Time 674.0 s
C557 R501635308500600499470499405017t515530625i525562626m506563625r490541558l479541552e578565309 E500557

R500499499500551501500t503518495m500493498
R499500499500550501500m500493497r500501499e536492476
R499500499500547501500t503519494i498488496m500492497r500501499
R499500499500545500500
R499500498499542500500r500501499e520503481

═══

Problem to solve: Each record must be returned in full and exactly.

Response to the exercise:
Time 674.0 s
C557 R501635308500600499470499405017t515530625i525562626m506563625r490541558l479541552e578565309 E500557

R500499499500551501500t503518495m500493498
R499500499500550501500m500493497r500501499e536492476
R499500499500547501500t503519494i498488496m500492497r500501499
R499500499500545500500
R499500498499542500500r500501499e520503481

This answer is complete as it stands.